Results of the two-year audit

There were 683 clinic visits by 388 patients at GSTT and 1,306 visits by 726 patients at the DGH. The median age of the patients was 65.5 (range 16–93) years at GSTT and 73 (range 20–91) years at the DGH. At the two clinics there were a total of 358 visits primarily to the cardiologist and 1,631 to the devolved clinics. However, the cardiologist needed to see 43 (13%) of the 325 patients initially seen by the nurse or sonographer at GSTT and 150 (11.5%) from the sonographer-led clinic in the DGH. The main reasons were a change in symptoms, a clinical event, or the attainment of an echocardiographic threshold. This, therefore, represents a net saving of 1,438 visits to a cardiologist. Discharge resulted from 42 (6%) visits at GSTT and 19 (2%) visits at the DGH. The main reasons were because the valve disease was only mild, or the patient preferred local follow-up, or was too frail to re-attend. Deaths occurred in seven patients (2%) at GSTT, all after aortic valve replacement or from nonvalve causes. There were 23 (3%) deaths at the DGH, three from progressive valve disease (two not suitable for transcatheter valve implantation [TAVI], and one referred for TAVI but died before this could be performed), two from heart failure (both with inoperable functional mitral regurgitation), and the rest from nonvalve causes. At GSTT, 61 patients (16%) had an intervention, 53 conventional surgery and eight TAVI. In the DGH, 28 (4%) had surgery of whom five were referred directly from the clinic without seeing a cardiologist. There were no adverse valve-related events in patients followed in sonographer- or nurse-led clinics. One patient from the sonographer-led clinic was admitted because of type II respiratory failure.

At the DGH, 90 patients with mechanical replacement valves had echocardiograms, 55 in the aortic, 34 in the mitral and one in both positions. In only one case was a postoperative echocardiogram available in the surgical discharge summary. There were 15 clinical events. In a further two aortic replacements, echocardiography showed a rise in gradient judged to be within normal limits after subsequent investigation. Therefore, the yield from routine follow-up echocardiography was zero in the absence of clinical indications.

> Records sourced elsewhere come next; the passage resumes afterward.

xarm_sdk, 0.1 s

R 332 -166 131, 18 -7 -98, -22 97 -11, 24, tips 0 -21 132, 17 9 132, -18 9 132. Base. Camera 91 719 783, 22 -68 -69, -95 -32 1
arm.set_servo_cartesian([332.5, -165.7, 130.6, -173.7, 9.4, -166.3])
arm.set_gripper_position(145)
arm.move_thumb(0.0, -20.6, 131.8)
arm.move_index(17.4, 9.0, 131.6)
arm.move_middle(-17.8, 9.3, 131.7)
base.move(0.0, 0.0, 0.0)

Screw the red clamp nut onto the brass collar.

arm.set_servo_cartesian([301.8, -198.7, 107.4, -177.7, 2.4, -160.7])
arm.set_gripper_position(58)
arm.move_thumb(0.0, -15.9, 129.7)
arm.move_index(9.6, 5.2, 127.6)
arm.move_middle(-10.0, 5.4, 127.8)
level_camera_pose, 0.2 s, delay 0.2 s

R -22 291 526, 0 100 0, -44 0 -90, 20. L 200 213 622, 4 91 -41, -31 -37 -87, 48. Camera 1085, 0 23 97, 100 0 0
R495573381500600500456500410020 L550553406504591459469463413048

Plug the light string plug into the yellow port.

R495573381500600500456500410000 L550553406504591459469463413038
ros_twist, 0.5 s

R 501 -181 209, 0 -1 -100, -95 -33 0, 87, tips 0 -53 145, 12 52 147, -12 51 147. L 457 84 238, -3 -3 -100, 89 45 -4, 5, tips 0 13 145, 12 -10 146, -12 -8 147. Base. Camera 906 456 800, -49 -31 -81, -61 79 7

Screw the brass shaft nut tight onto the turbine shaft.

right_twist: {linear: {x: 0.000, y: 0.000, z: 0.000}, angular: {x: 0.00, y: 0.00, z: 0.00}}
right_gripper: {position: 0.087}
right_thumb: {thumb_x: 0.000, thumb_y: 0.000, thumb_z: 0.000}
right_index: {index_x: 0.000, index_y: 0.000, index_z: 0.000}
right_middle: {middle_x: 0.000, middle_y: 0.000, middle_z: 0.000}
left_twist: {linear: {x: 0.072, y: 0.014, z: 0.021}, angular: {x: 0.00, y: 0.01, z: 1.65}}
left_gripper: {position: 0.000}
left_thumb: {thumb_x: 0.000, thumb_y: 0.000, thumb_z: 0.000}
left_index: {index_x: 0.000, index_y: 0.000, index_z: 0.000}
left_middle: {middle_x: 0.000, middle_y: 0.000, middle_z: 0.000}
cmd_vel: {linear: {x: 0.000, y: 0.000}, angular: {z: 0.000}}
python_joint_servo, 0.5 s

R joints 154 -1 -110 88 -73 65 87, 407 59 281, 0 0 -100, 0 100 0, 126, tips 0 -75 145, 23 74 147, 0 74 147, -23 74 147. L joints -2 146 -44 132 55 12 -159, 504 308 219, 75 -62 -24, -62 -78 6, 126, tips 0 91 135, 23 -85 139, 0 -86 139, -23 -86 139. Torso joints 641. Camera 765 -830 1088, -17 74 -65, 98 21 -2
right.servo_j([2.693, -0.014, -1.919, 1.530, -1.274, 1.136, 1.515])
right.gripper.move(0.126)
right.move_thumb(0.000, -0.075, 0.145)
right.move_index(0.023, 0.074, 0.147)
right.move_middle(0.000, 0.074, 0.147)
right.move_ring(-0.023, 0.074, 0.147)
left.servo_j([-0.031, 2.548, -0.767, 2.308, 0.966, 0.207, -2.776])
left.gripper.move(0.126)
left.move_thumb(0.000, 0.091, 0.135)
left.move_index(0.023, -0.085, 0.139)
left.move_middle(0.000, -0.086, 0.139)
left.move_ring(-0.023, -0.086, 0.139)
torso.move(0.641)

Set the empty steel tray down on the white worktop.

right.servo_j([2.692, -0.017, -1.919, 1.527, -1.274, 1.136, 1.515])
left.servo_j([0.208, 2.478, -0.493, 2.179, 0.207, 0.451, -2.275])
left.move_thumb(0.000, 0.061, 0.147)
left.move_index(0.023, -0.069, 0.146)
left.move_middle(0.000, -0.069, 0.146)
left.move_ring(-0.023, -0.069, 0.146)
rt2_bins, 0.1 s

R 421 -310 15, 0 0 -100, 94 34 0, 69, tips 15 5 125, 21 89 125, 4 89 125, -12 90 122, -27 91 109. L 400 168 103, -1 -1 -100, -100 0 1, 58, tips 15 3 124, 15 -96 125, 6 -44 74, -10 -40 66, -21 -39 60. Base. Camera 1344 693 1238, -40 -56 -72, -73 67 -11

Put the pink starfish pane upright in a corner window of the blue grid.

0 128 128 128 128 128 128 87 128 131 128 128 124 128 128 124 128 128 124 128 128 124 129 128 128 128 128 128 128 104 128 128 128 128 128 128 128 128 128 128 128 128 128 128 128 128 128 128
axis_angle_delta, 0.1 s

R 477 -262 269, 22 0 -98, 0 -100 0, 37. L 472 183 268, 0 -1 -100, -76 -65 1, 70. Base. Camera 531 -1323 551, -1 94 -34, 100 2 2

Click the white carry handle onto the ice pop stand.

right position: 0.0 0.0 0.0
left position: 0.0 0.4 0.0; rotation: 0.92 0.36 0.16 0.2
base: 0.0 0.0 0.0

The main advantage of a specialist clinic is to deliver higher quality care than in a general clinic as a result of greater volumes allied to specialisation of training, continuing education and clinical interest. Guidelines are more consistently applied9 and the number of inappropriate echocardiograms reduced.9 This audit confirms that routine echocardiography for normally functioning mechanical replacement valves is not necessary.7,8

Devolving surveillance to sonographer or nurse within the clinic structure frees the cardiologist to see those patients requiring clinical decisions, and our experience is that this is safe. The clinics are popular with patients who enjoy continuity of care, reduced waiting times, the ‘one-stop’ service, and flexibility of appointments. Sonographers or nurses seeing patients in the place of registrars saves costs and releases the registrar for training or other clinical duties. The clinics have also been useful for training nurses and medical students in auscultation, and registrars in the management of valve disease. Some of the roles are interchangeable so that our sonographer-led clinics could equally be run by a nurse undertaking the clinical evaluation with a sonographer purely for the echocardiography. We, therefore, expect that elements of these two models should be generalisable to any hospital. However, there are important provisos:

  • The clinic sonographers and nurses are experienced and highly qualified. We ensured appropriate training before starting the clinics and confirmed clinical assessment. A devolved clinic would not necessarily be safe with more junior staff.
  • More cases than anticipated, about 12%, required advice from a cardiologist. Ideally, this needs to be within the same clinic. The principle operational difficulty at the DGH was communication with and referral back to the general cardiology out-patient clinics, which were too full to allow early review.
  • A surveillance clinic appointment is 60 minutes long allowing for scanning, the clinical assessment and administration. This is longer than the 45-minute standard echocardiography appointment. Furthermore, both clinics have expanded since their inception resulting in strains in other areas of the echocardiography departments.
  • Some patients stayed within the clinic despite being unsuitable for conventional or transcatheter procedures either because of advanced old age or comorbidity. These patients remained appropriate for the consultant-supervised clinic at the centre, but criteria for discharge from a sonographer-led clinic would need to be agreed at the outset.
  • Clear communication between the surgical centre (hub) and the district centre (spoke) is essential, particularly the dissemination of operation notes and postoperative echocardiography report.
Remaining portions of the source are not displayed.